‘If it Involves Money. It’ll Be on Our Platform,’ X Owner Says
Elon Musk is planning to add a variety of financial tools to the X platform, according to reports on a recent meeting Musk held with employees.
According to a report in The Verge, which cited audio it had obtained, Musk said the new features would roll out in 2024 and extend well beyond payments.
“When I say payments, I actually mean someone’s entire financial life,” Musk is reported to have said.
“If it involves money. It’ll be on our platform. Money or securities or whatever. So, it’s not just like send $20 to my friend. I’m talking about, like, you won’t need a bank account.”
Musk has said many things in his relentless drive to remake the X platform in his vision after purchasing the company in 2022 when it was known as Twitter. However, the remade company does indeed seem to be positioning itself to take the dive into digital banking.
Both The Verge and Mashable noted that X has been pursuing money transmitter licenses in the U.S.
“We want money on X to flow as freely as information and conversation,” X CEO Linda Yaccarino said in a recent blog post that was mentioned by Mashable.
“We have already secured first money transmitter licenses in several states, and we are moving toward launching a global payment system – more soon,” she wrote.
Musk also has a significant background in banking. He made part of his early fortune in 1999 by founding X.com, which eventually became PayPal. Wikipedia notes that, at the time, X.com was “one of the first federally insured online banks.”
Since then, fintech innovations in digital banking have only accelerated, laying the groundwork for the kind of super app that Musk envisions. Today, platform operators like X can use a growing variety of open banking APIs (application programming interfaces) to add many financial capabilities including payments, account and identity authorization, balance information, real-time risk assessment, investment access, and much more.

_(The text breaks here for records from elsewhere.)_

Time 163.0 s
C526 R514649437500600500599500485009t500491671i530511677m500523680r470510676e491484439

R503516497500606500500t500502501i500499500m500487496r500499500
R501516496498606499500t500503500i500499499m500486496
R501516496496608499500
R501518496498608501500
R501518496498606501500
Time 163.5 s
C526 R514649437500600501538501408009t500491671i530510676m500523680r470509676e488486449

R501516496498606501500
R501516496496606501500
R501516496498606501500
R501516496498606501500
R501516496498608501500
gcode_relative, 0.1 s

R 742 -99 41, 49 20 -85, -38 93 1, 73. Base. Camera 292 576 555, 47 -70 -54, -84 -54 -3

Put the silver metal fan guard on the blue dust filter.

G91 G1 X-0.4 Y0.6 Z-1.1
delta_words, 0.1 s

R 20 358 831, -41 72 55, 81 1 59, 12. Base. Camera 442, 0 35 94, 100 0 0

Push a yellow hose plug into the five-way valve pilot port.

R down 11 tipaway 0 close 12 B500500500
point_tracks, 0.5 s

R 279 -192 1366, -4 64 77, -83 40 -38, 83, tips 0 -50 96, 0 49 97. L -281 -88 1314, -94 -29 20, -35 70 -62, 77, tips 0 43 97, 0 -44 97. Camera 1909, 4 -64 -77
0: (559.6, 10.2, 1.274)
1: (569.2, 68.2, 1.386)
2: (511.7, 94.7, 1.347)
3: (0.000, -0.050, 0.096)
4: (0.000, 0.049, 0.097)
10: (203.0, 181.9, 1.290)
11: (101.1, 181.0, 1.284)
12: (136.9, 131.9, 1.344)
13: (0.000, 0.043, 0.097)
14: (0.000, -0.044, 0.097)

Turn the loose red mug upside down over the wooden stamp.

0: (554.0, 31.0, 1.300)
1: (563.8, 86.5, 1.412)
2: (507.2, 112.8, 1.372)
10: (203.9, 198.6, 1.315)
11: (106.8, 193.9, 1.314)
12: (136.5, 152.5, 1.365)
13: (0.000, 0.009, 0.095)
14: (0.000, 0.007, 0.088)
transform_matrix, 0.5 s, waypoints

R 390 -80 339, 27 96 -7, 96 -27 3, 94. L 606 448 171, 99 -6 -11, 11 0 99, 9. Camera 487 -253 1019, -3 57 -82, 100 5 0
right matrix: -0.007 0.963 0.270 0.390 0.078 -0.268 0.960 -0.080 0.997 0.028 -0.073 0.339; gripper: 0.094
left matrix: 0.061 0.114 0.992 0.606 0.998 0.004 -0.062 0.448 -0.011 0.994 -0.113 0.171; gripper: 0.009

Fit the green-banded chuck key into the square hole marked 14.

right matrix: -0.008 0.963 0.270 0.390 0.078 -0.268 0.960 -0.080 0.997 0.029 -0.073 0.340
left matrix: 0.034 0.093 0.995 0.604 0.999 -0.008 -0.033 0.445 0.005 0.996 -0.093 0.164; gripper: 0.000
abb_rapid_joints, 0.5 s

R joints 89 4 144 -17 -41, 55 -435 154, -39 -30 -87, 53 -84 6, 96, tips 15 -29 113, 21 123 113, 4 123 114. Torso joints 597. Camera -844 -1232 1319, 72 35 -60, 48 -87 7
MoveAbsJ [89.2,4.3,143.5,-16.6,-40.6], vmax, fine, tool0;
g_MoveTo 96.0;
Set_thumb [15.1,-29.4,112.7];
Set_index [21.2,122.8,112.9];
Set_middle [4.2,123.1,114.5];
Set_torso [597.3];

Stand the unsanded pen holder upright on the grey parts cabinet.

Some licensed banks specialize in partnering with fintechs to create digital financial products that offer bank functions. They can also provide the licenses required for some of those digital products, such as loans or insured deposits. Other banks have created their own specialized digital apps to compete online and beyond their geographical footprint.
X would also benefit from its scale. Prior to Musk’s purchase of the company – for $44 billion with $13 billion in loans from a variety of banks – the company had 259 million users by last November, according to a Reuters report this past summer. In Q2 2022 (prior to Musk’s purchase), Twitter reported in one of its last quarterly financial reports that it had 41.5 million “monetizable daily active usage” in the U.S. and 237.8 million worldwide. If X could turn a fraction of that base into mobile payments users, it could unlock significant revenue. In fact, X has already started to charge some users $1 to use the service.
Also, it nearly goes without saying that, after PayPal, Musk started and built one of the world’s most innovative car companies in Tesla and one of its most advanced rocket companies in SpaceX. If anyone has what it takes to turn the company formerly known as Twitter into a fintech, it would seem to be Musk.
That doesn’t mean there aren’t headwinds for X.
The company has shrunk since Musk’s chaotic takeover, according to Musk’s own public statements and a variety of reports, including this roundup by Bloomberg. Daily users on X were down 13 percent in September, year-over-year, according to the report. X’s top five advertisers reported they’re spending 67 percent less on advertising. And that $13 billion in debt is on X’s books, as reported in detail by Yahoo! Finance.
“Twitter pre-Musk was rated junk, despite carrying significantly less debt than it does now,” the Wall Street Journal noted last month.
That debt could slow Musk down by drawing scrutiny from regulators. The Journal noted that the banks that lent Musk those billions still retain the debt on their balance sheets. And as X has lost value, so has the debt.
“Big hung deals don’t sit well with regulators, who have been making more diligent checks on banks’ financial footing following the failures of Silicon Valley Bank and others earlier this year,” the Wall Street Journal stated.
“The longer the banks hold X’s debt, the greater the scrutiny is likely to be from regulators, who penalize lenders for having direct credit exposure to junk-rated companies.”